January 21, 2026 4:40 pm EST

Artist Amy Sherald, whose work documents the African American experience through intimate portraits, has signed with CAA for representation.

In 2018, New York City-based Sherald was selected by former First Lady Michelle Obama to paint her portrait as an official commission for the National Portrait Gallery in Washington, D.C.

That painting — which had Obama resting her chin lightly on her hand in a relaxed, yet determined pose — overnight thrust Sherald into the public spotlight after for years being mostly a star in a cloistered art world.

Her paintings are also part of public gallery collections worldwide, as her work hangs in the Crystal Bridges Museum of American Art, the Los Angeles County Museum of Art, the Museum of Fine Arts Boston, the Nasher Museum of Art in Durham, North Carolina, the San Francisco Museum of Modern Art, the Whitney Museum of American Art and the Tate Gallery in the UK.

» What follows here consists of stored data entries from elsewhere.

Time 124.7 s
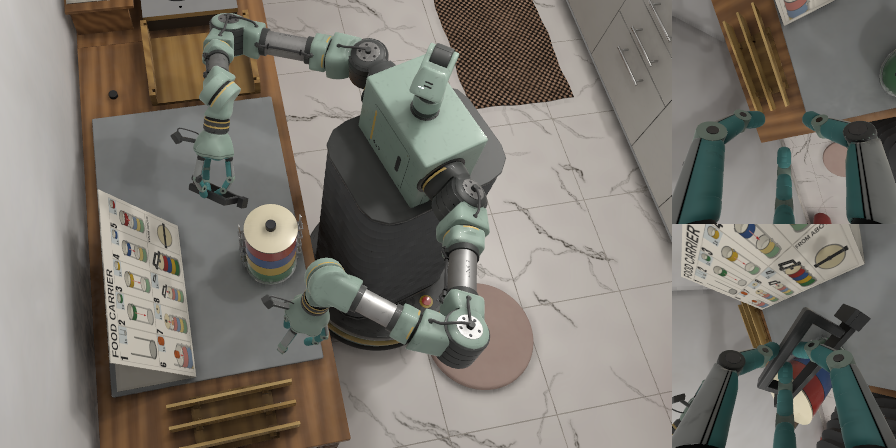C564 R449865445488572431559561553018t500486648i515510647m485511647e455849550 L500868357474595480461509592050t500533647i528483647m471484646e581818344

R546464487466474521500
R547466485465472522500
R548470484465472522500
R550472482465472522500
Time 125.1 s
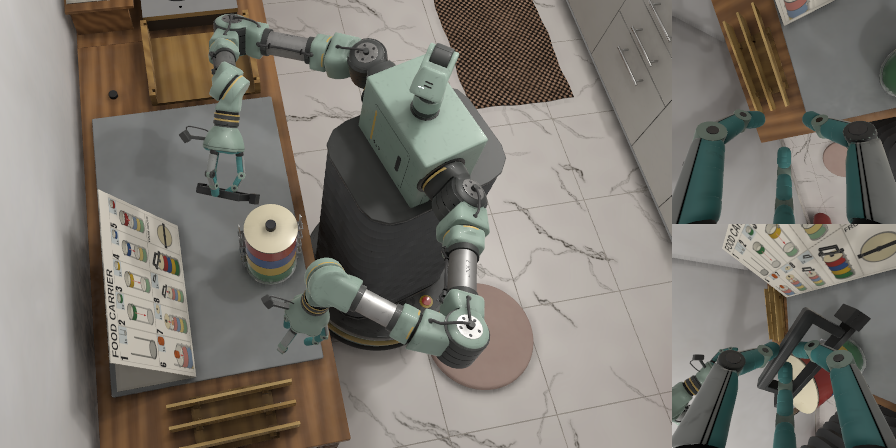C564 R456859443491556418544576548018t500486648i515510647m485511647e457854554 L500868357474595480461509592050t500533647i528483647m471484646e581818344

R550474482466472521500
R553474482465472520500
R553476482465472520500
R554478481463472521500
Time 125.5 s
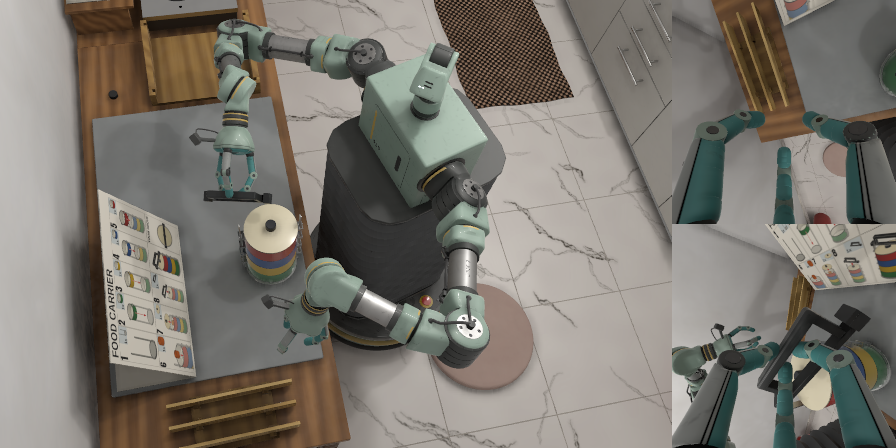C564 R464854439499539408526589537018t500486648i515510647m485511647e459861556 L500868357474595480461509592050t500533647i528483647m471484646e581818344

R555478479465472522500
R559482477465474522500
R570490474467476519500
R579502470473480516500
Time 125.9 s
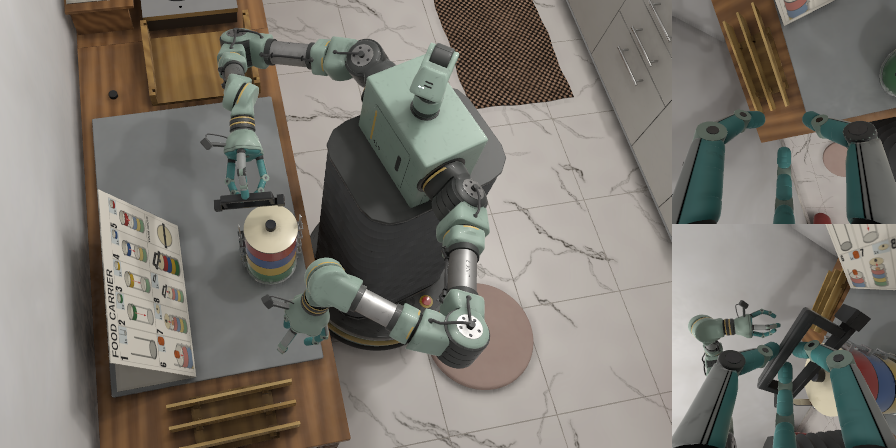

Her paintings have also enabled Sherald to become the first woman and first African American to receive the grand prize in the Outwin Boochever Portrait Competition from the National Portrait Gallery in Washington, D.C.

And she received the 2017 Anonymous Was A Woman Award and the 2018 Smithsonian Ingenuity Award. More recently, Sherald last year was awarded the W. E. B. Du Bois Medal, Harvard’s highest honor in the field of African and African American studies.

Born in Columbus, Georgia, Sherald received her MFA in painting from the Maryland Institute College of Art and her BA in painting from Clark-Atlanta University.